The Federal Government has posted the first actual surplus for 15 years – as distinct from a projected surplus with celebratory coffee mugs just before covid struck.
The essential lesson is not to get stuck on the mantra of “surplus good, deficit bad” and that that is the be-all and end-all of budgetary (or fiscal) policy. Governments are not like households. They do not have to keep spending within the bounds of income or go bankrupt.
And besides, as every mortgage holder knows, some debt is a good because it generates wealth in the long term.
The Government should not be congratulated on delivering a surplus (of $19 billion). Rather it should be congratulated on doing fairly well the other important elements of budgetary policy: tweaking according to whether the economy is inflationary, on one hand, or sliding into recession on the other; redistributing wealth in measured ways; promoting good economic activity and discouraging bad activity by applying taxes or tax breaks; and delivering services that people might otherwise not be able to afford.
A surplus right now is good, not because surpluses are good per se, but because the economy is in an inflationary mode which needs braking. It is better that the sledge-hammer of high interest rates does not do that alone.

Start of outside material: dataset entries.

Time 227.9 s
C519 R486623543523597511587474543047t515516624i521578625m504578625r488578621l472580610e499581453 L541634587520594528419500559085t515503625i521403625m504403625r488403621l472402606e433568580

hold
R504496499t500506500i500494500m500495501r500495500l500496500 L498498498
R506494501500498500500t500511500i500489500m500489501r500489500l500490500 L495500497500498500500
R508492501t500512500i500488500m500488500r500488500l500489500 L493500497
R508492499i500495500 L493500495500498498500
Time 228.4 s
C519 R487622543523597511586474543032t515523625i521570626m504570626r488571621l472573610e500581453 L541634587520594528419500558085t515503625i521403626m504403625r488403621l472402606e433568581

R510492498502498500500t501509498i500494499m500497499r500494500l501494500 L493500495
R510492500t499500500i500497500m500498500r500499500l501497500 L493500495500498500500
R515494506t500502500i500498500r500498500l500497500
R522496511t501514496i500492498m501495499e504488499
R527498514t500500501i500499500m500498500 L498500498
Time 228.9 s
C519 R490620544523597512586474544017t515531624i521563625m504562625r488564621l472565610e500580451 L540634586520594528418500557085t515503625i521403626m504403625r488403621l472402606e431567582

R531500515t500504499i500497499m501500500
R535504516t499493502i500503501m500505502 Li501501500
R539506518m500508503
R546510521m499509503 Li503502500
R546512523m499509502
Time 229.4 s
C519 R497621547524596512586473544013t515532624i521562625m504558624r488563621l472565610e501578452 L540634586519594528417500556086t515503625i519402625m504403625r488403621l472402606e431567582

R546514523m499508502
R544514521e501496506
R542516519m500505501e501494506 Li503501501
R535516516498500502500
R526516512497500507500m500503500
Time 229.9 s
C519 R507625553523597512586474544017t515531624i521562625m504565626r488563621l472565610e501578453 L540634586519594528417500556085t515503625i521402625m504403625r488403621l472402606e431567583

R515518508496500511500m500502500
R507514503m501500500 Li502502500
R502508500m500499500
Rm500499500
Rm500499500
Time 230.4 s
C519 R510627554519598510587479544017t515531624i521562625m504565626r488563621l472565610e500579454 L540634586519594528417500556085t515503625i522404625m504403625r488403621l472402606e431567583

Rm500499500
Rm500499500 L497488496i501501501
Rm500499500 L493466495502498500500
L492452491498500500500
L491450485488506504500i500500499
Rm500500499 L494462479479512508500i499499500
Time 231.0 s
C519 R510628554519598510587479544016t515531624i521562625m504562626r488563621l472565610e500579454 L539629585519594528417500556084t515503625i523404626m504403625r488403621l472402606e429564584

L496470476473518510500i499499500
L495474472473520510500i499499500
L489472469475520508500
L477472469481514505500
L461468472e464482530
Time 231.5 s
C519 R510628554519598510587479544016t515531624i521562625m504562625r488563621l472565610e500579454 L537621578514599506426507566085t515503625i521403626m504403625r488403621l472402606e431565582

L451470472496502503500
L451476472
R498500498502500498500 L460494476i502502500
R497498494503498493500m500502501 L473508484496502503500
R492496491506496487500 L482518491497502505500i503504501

Similarly, when then Treasurer Josh Frydenberg’s black “surplus” coffee mugs turned red with embarrassment after covid struck he should not have been condemned for running a deficit because deficits are bad per se. Rather, he should have been applauded for tipping money into households when it was needed.
If there had been no covid and Frydenberg’s surplus had eventuated, there still would have been good grounds for saying his fiscal policy was deeply flawed. Taking the wrecking ball the government service and vast hand-outs to mates and marginal seats for projects of dubious economic merit are no way to run fiscal policy. It was the equivalent of a household borrowing to finance holidays rather than a house.
From the 1990s, the Coalition successfully convinced much of the broader community that its obsession with surpluses was warranted. However, that obsession disguised a more passionate, but flawed, agenda: that of reducing government spending and thereby lowering taxes, especially at the higher end, at the expense of government services. That has increased inequality.
Moreover, the attacks on public services and the public service on grounds that the private sector delivers things more efficiently has now been revealed as flawed and, in many cases, corrupt.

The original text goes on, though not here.